Les candidats à la primaire de droite affichent leurs divergences

Les candidats à la primaire de droite affichent leurs divergences

Photo: Keystone

Les candidats de droite à la présidentielle française ont affiché jeudi leurs divergences lors du dernier débat avant le premier tour de la primaire, notamment sur les répercussions de l'élection de Donald Trump. François Fillon a été jugé le plus convaincant.

L'enjeu de cette primaire est majeur. Au vu du marasme à gauche, son vainqueur a de fortes chances, selon les sondages, de remporter le deuxième tour de la présidentielle en mai 2017 face à la candidate du Front national, Marine Le Pen.

Pour cette ultime confrontation à sept, les trois favoris s'en sont tenus à une partition personnelle, se gardant de lancer les hostilités. Ils ont fait valoir leur expérience, notamment sur les dossiers internationaux face à des outsiders condamnés à se partager les places d'honneur.

A cet exercice, Nathalie Kosciusko-Morizet s'est montrée la plus pugnace, visant clairement à ravir la quatrième place dans les sondages à un Bruno Le Maire à nouveau déstabilisé, moqué sur son aspiration au renouveau, et attaqué sur ses propositions de collège diversifié et de référendum européen.

'Quelle indignité'

Après un deuxième débat au parfum de règlement de comptes, où Nicolas Sarkozy avait été malmené par ses ex-ministres et soutiens, le troisième a été exempt d'invectives, à quelques piques près, entre l'ancien président d'une part, Nathalie Kosciusko-Morizet et Jean-François Copé d'autre part.

Les conséquences de l'élection du milliardaire populiste Donald Trump à la présidence des Etats-Unis ont fourni aux sept candidats la première occasion de se démarquer. Si tous se sont accordés sur le 'choc' que son arrivée au pouvoir pouvait provoquer sur la scène internationale, les principaux candidats ont divergé sur l'impact en France, sans évoquer le Front national.

La tension est brutalement montée lors d'une question d'un journaliste sur des soupçons de financement libyen reçu par Nicolas Sarkozy pour sa campagne présidentielle en 2007. 'Quelle indignité (...) Vous n'avez pas honte de donner écho à un homme qui a fait de la prison (...)?', a réagi M. Sarkozy, dans un silence de cathédrale.

Un homme d'affaires franco-libanais, Ziad Takieddine, affirme avoir remis des valises d'argent à l'ancien président et à son camp. Ce sulfureux intermédiaire a réitéré jeudi ses propos devant des enquêteurs français, sans toutefois pouvoir prouver que l'argent a servi à financer la campagne remportée par M. Sarkozy en 2007.

L'ancien chef de l'Etat a opposé mercredi un démenti formel à ces accusations, dénonçant 'une manoeuvre nauséabonde' pour interférer dans la primaire.

Fillon confirme

Autre signe de la nervosité ambiante: l'un des candidats, Bruno Le Maire, a vivement répliqué à un trait d'un journaliste sur sa campagne en perte de vitesse. 'Il y a une France des sondages. Il y a une France des commentateurs. Il y a une France des journalistes. Elle est totalement libre. Elle a le droit de le commenter. Et il y a la France des Français...', a taclé cet ancien ministre.

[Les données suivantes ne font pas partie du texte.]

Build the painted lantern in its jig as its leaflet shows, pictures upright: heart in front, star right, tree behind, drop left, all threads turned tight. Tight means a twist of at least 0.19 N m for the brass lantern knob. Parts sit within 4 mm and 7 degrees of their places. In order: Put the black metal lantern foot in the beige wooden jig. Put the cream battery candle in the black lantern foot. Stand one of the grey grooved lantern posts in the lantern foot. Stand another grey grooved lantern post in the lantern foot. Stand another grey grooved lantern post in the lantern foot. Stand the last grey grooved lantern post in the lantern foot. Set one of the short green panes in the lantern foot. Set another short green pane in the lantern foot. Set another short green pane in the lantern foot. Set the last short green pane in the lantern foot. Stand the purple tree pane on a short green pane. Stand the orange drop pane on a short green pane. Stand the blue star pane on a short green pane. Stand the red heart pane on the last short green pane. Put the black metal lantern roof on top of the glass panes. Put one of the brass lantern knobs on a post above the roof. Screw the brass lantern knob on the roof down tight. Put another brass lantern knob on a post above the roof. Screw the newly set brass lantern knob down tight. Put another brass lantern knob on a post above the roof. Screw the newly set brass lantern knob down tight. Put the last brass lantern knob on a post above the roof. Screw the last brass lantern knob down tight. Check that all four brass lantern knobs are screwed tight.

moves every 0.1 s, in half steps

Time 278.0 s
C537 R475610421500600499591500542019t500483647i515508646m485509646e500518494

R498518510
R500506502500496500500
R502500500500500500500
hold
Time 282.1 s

François Fillon, qui bénéficie d'une puissante dynamique en sa faveur en cette fin de campagne pour la primaire de la droite, est jugé le plus convaincant (33%) du dernier débat, devant Alain Juppé (32%) et Nicolas Sarkozy (18%), selon un sondage d'Elabe.

L'ex-premier ministre a encore davantage séduit les seuls sympathisants de la droite et du centre, qui sont 39% à l'avoir considéré comme le plus convaincant, tandis que 26% d'entre eux citent Nicolas Sarkozy et 25% Alain Juppé.

Lors des deux précédents débats, les téléspectateurs interrogés par Elabe avaient placé le maire de Bordeaux en tête des candidats les plus convaincants.

A l'approche du premier tour, François Fillon a fait un bond dans les sondages, passant par exemple de 20% à 27% des intentions de vote en quelques jours dans les enquêtes de l'Ifop-Fiducial, au point de talonner Alain Juppé et Nicolas Sarkozy, à qui semblait jusqu'alors promis un match à deux.

En tête dans les enquêtes d'opinion depuis deux ans, l'ex-premier ministre Alain Juppé semble en perte de vitesse et est au coude-à-coude avec l'ancien président Nicolas Sarkozy.